Zürich – X-TRA
Sonntag, 11. Mai 2025
Text: Adrian Portmann
Man könnte sagen, ein Sonntagskonzert ist einer Wundertüte gleichzusetzen. Man weiss nie genau, was einen erwartet und ob der Event einen vom Hocker hauen wird. Aber das muss auch nicht immer sein. Entweder gelingt es einem solchen Abend, die Woche gemütlich ausklingen zu lassen, oder das krasse Gegenteil tritt ein – es wird noch einmal richtig aufgedreht. Zwar nicht die beste Voraussetzung, um kurz darauf wieder in die Arbeitswoche zu starten, doch eines ist sicher: wenn es so abgeht wie am vergangenen Sonntag, dann nimmt man dieses Opfer gerne in Kauf. Mein Muskelkater am nächsten Tag war es definitiv wert!
Im Verlauf eines schönen Frühlings-Sonnenuntergangs strömten die Besucher ins X-TRA, wo neben der ausgelassenen Stimmung eines besonders auffiel: Das war ein bunt zusammengewürfelter Haufen, der sich da im Konzertsaal versammelte. Von Jung bis Alt, vom klassischen Rocker bis zum Punk, vom klischeehaften Büroangestellten bis zum hippen Studenten – alles in allem Musikfreunde mit Lust auf einen Abend voller guter Laune.

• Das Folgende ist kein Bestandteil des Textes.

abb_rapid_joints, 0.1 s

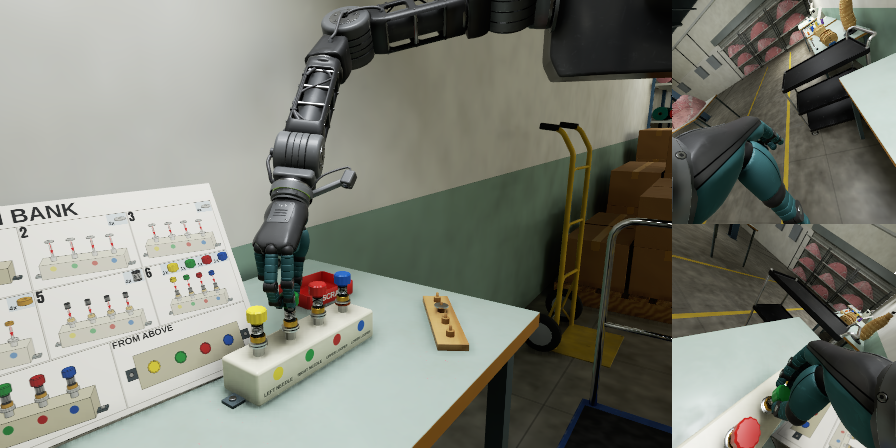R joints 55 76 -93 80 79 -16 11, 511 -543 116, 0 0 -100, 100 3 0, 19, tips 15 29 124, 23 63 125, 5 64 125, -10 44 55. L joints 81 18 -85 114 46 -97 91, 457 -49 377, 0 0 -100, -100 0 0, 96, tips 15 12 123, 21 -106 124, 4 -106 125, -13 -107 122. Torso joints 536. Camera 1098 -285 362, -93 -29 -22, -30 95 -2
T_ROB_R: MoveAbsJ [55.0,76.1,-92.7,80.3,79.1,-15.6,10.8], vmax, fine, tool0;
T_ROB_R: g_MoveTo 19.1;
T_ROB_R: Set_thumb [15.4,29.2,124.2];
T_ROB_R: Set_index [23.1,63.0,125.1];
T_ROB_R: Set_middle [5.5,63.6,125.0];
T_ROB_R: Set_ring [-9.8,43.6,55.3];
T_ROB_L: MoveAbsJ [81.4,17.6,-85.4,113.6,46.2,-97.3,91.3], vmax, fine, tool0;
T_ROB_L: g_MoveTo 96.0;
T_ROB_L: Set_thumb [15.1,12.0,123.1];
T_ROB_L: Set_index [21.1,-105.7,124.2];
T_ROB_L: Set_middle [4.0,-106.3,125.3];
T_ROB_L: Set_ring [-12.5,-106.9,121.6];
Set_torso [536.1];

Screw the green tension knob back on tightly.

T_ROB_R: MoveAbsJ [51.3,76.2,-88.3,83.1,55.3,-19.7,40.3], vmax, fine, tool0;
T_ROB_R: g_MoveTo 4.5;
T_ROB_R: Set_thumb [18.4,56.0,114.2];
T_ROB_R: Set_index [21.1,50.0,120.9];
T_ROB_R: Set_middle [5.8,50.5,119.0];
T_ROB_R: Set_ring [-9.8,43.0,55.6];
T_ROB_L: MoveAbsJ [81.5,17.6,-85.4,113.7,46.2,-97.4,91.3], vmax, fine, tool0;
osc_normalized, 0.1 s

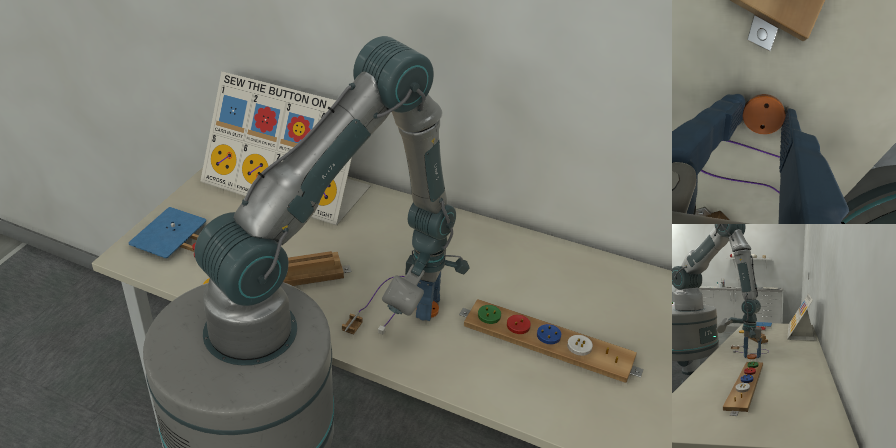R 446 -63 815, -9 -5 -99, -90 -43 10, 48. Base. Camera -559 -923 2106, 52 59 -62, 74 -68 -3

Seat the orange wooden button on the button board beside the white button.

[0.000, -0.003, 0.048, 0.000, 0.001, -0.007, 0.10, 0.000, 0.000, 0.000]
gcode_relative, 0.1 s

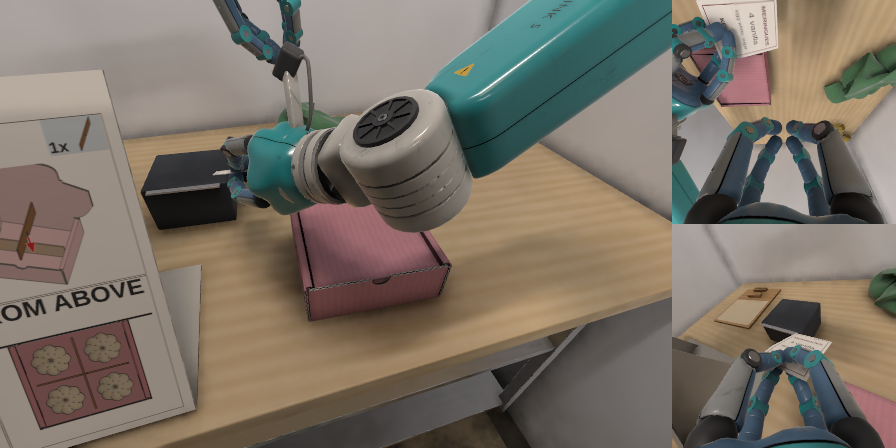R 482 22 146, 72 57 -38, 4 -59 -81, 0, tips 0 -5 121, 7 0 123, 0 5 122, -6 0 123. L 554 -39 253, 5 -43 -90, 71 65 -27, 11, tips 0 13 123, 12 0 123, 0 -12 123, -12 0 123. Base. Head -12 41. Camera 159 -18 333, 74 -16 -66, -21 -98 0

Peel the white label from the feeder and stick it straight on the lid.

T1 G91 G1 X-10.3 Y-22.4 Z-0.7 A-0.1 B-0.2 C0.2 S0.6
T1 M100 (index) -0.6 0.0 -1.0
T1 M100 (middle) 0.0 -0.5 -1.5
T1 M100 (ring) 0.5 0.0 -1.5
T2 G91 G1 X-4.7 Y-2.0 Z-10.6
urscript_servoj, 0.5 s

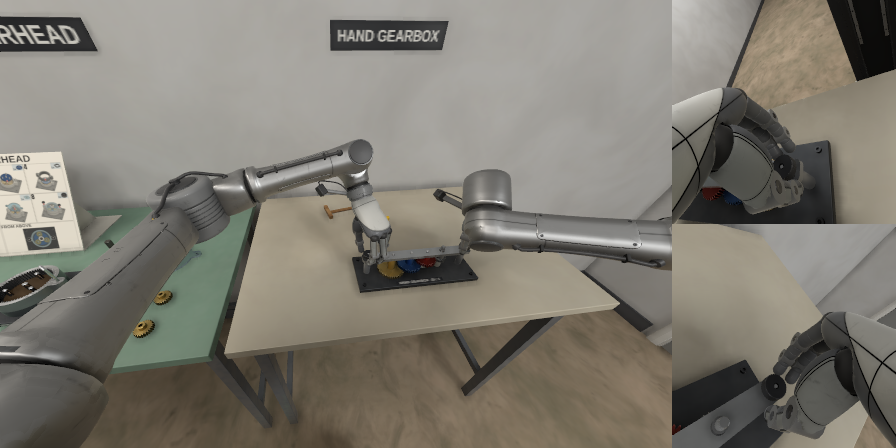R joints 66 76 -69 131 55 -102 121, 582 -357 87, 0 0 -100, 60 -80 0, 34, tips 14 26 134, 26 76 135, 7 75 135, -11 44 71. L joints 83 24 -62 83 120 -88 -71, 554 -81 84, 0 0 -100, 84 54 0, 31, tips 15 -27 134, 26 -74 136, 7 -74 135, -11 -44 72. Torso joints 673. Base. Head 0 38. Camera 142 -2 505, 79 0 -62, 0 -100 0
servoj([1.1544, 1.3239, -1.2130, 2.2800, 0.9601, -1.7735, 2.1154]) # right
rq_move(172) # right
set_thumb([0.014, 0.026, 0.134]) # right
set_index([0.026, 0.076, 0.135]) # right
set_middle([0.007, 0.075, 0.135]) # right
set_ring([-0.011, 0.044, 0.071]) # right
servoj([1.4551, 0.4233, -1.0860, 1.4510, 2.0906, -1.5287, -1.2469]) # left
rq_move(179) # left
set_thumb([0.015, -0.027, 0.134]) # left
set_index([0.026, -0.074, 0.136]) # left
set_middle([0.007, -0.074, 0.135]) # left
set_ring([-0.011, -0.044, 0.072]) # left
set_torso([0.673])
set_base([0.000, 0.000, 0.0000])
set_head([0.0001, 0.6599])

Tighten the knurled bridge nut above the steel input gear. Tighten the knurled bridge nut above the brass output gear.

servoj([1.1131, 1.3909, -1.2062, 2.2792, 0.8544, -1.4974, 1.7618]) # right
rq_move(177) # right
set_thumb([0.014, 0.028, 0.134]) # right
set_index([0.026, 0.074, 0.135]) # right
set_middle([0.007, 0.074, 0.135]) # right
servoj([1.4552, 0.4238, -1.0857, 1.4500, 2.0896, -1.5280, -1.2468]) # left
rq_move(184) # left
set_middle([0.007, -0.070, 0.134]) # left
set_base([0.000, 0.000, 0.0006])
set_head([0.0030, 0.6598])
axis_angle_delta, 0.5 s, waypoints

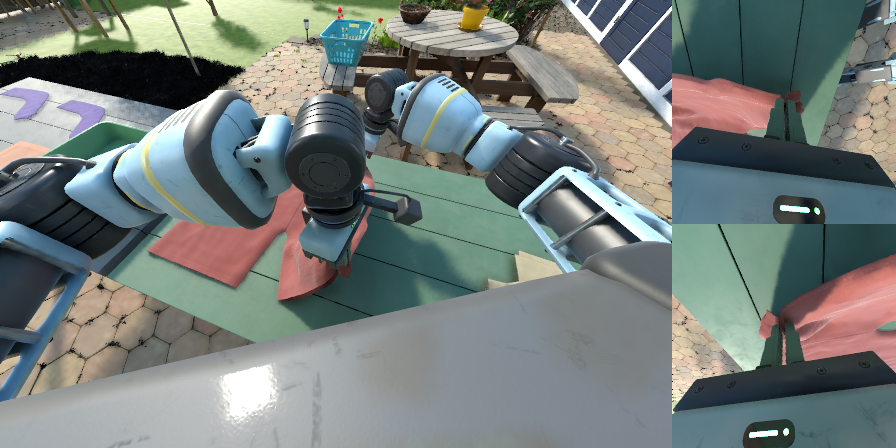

Für das musikalische Fundament sorgte an diesem Abend Boko Yout, der – wie auch seine Band – im Pfadfinder-Style die Bühne betrat. Kurz gesagt war es der perfekte Support. Mehr noch: Meiner Meinung nach stand der ebenfalls aus Schweden stammende Künstler dem Hauptact (bis vielleicht auf den Bekanntheitsgrad und die Breite des Musikrepertoires) um nichts nach. Kathartische Performancekunst, grooviger Sound und eine tolle Verbindung diverser Genre-Einflüsse wurden mit sympathischen Ansagen zwischen den Songs abgerundet. Nicht lange, und der Funke sprang auch auf das Publikum über. Es wurde gelacht, getanzt, bei den Singalong-Stellen mächtig mitgesungen oder einfach gutgelaunt in Richtung Bühne gegrinst. Nach diesem grandiosen Set freue ich mich jetzt schon darauf, in Zukunft mehr davon zu hören.
Kurze Zeit später dimmte sich das Licht erneut und ein epischer Klang sowie lauter Jubel erfüllten den Saal. Die Viagra Boys sind endlich angekommen! Ob es am bereits gut aufgewärmten Publikum lag oder am tätowierten Bierbauch des Sängers – ab dem ersten Song ging es ordentlich zur Sache. Überall, wo man sich umsah, drehten unzählige Feierwütige auf und hüpften zum Sound wild herum. Gut gelaunt verkündete der mit einer schwarzen Sonnenbrille ausgestattete Sebastian Murphy, dass dies das letzte Konzert ihrer aktuellen Tour sei. „We are fucking stoked to be here in Zürich“, rief er kurz darauf, und dementsprechend ging es gleich wieder intensiv weiter. Die Meute vor der Bühne war darüber sehr erfreut und liess sich von den Schweden mitreissen. Immer wieder entstanden herrlich absurde Situationen. Neben sehr unterhaltsamen Circle Pits und gewagtem Crowdsurfing gab es auch jenen Moment, als zwei Fans mit jeweils einem grossen Bier in der Hand übereifrig Richtung Mitte eilten, nur um beim darauffolgenden Breakdown ihre Getränke voller Tatendrang im Gerangel zu verlieren, genauer gesagt zu verschütten.
Die Vermischung zwischen Punk und Elektro kam zur Geltung und liess die Zeit unglaublich schnell vergehen. Besonders bei den Songs, die durch wirre Soli in die Länge gezogen wurden, fühlte es sich an, als nehme man an einem niemals endenden Rave teil. Auch die Verspieltheit der Musik, insbesondere mit Keyboard-, Saxophon- und Querflötenklängen gespickt, kam gut an. All das in Kombination ergab ein perfektes Konzert, um dem Alltagsstress zu entfliehen und sich vollkommen frei von jeglichem Druck zu fühlen. Nach einem langen Applaus beim Konzert-Ende verliessen wir schliesslich völlig verschwitzt, aber mit einem breiten Grinsen im Gesicht das Lokal, hinaus in die frische Abendluft.